The purpose of the analysis is to search through ride sharing data and determine key metrics that will allow V. Isualize to compare rural, suburban, and urban cities' rides. This included total rides, drivers, and fares, as well as average fares per ride and per driver. This data was organized to various tables.The data sets were also used to generate a new data frame that calculated the average weekly fare for each city type from January 1st, 2019 to April 29th, 2019.The analysis dataframe was used to generate a multiple-line graph that depicted the total weekly fares for each city type over the specified time period.

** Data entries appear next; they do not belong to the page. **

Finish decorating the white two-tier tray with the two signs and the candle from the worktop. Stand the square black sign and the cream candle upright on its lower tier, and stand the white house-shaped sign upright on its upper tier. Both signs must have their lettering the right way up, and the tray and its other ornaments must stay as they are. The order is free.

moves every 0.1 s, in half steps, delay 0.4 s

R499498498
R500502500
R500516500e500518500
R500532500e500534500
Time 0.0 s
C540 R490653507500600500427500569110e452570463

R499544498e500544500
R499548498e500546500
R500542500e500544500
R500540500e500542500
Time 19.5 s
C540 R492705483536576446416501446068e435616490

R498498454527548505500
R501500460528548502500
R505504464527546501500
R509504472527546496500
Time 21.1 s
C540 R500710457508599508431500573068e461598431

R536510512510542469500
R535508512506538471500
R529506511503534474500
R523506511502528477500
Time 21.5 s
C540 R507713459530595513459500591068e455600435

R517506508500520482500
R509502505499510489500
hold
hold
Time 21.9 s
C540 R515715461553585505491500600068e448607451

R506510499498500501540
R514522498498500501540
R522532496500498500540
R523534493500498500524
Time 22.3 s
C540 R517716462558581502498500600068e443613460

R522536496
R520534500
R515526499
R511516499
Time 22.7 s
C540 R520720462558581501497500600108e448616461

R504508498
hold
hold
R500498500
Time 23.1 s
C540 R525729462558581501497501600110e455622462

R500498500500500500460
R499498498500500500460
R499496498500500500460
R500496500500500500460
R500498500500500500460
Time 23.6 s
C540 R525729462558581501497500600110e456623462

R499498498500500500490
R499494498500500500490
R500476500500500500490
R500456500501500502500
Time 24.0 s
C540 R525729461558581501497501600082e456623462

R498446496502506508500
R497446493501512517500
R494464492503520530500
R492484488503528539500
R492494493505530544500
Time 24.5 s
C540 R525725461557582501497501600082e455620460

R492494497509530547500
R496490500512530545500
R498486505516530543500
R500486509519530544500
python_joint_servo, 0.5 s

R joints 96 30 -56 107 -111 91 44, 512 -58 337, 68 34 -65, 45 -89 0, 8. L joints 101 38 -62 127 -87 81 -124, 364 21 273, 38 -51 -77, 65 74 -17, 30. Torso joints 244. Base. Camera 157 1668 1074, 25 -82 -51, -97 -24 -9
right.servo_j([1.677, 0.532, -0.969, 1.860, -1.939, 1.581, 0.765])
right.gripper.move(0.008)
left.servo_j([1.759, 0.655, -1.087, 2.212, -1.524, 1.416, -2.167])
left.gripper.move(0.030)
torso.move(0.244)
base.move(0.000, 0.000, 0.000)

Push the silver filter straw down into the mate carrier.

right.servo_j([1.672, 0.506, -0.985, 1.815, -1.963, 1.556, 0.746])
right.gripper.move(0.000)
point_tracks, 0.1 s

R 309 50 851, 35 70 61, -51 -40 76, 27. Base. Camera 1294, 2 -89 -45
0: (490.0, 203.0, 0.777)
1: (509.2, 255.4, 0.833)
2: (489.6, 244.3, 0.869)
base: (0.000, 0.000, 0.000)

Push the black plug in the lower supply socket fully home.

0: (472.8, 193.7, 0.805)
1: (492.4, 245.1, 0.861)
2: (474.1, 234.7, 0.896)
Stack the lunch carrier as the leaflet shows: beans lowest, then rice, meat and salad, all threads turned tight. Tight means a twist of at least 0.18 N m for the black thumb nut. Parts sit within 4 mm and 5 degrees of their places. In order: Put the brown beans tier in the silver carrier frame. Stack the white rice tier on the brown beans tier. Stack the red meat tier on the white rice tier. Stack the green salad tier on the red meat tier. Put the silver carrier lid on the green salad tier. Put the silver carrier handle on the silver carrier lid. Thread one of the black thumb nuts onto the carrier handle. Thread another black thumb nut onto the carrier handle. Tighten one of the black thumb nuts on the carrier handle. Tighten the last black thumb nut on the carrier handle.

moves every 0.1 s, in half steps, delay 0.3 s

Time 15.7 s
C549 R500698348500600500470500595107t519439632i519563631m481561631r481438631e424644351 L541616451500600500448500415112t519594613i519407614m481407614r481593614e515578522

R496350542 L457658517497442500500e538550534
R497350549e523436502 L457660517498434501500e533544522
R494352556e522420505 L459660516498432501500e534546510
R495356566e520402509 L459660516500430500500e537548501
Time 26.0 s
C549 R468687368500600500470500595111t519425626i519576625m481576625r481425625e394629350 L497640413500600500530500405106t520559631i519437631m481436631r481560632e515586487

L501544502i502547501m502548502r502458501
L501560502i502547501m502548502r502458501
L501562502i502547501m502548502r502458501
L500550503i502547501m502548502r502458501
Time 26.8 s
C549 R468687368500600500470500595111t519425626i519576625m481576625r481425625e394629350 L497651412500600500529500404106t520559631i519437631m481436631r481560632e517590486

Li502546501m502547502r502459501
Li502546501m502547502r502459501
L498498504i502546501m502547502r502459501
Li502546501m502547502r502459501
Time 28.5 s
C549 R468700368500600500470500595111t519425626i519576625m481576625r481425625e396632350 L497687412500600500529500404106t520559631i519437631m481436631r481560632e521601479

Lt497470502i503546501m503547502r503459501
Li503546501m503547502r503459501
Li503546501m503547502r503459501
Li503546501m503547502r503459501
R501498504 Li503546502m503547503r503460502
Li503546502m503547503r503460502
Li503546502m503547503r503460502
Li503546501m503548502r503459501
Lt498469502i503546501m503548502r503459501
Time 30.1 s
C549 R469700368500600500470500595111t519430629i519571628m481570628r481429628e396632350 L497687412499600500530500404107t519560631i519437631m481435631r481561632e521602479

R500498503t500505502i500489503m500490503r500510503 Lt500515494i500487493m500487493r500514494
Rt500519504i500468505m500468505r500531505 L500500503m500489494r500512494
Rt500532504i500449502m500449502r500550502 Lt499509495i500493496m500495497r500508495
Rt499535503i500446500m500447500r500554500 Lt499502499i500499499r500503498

As per the data given below,Some observations are that,as cities became more urban several trends emerged: -Total rides, total fares, and total drivers all increased, and due to the higher population -Average fare per ride and average fare per driver all decreased
As part of the analysis, the below multiple line chart was created to help us visualize and analyze the Total Fares from January 1st, 2019 to April 29th, 2019 for each city type. In this period of analysis of the total fares for each city type, we can see that the total fares for city types are the highest in all weeks for urban city types and the lowest in rural areas. You can also see that the third week of February is the highest total fare of any city type that is in increasing demand at that time.
Consider increasing the fare in urban areas for more profit since almost 2/3 of rides are in urban areas.Suburban areas specifically see an upwards trend in revenues moving into May. It would be interesting for PyBer to do more analysis on the increase of revenues for Suburban areas during the month of April, as Urban areas show a decrease during the same period.